EPR spectroscopy was further employed to identify the nature of different Fe species, the corresponding results are illustrated in Fig. S5 (Supporting information). Signals at g = 2.0, g = 4.3 and g = 8.8 were observed for Fe-Beta and hierarchical Fe-Beta. The signals at g = 4.3, g = 8.8 and g = 2 were generally attributed to isolated Fe species in tetrahedral and distorted tetrahedral coordination [30, 35], isolated Fe species with a distorted octahedral environment [8, 13] and isolated Fe species in a high symmetry octahedral coordination or oligonuclear FexOy clusters [8, 28], respectively. Overall, the EPR signal intensity of hierarchical Fe-Beta was higher than Fe-Beta, illustrating the amount of isolated Fe species on hierarchical Fe-Beta was higher than that of Fe-Beta, in agreement with UV–vis DRS results.

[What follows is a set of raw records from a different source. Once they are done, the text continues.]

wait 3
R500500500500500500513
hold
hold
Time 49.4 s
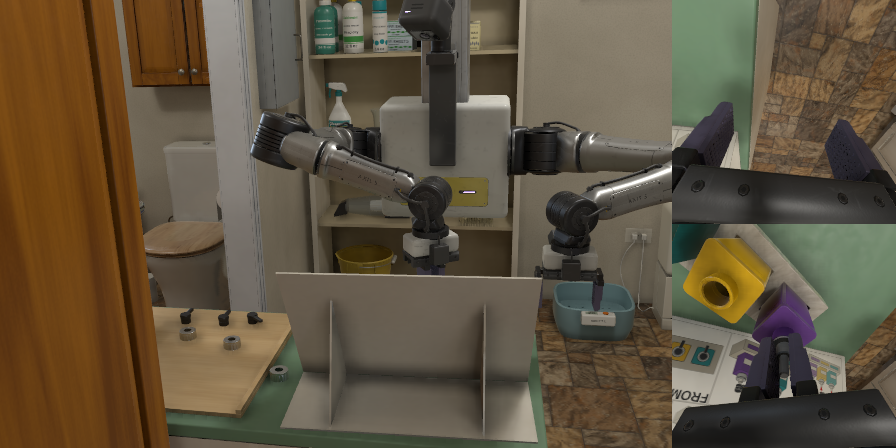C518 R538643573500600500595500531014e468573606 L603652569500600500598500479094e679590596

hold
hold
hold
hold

In order to investigate the redox performance of the samples, the H2-TPR experiments were conducted and the results are shown in Fig. 2. There is no clear H2 consumption signal for the Beta and hierarchical Beta. Two reduction peaks appeared on the Fe-Beta and hierarchical Fe-Beta. The overlapped reduction peaks centered at 354 ℃ (369 ℃) and 441 ℃ (499 ℃) were attributed tothe reduction of isolated Fe3+ to Fe2+  and oligomeric iron oxo species or tiny Fe2O3 into Fe3O4, respectively [37-39]. The reduction temperature of Fe species over hierarchical Fe-Beta was lower than Fe-Beta, which may be due to the better dispersion of Fe species. The amount of H2 consumption of hierarchical Fe-Beta was larger than Fe-Beta, indicating that hierarchical Fe-Beta catalyst had more Fe active sites. The better redox performance resulted in the enhanced NH3-SCR activity on the hierarchical Fe-Beta.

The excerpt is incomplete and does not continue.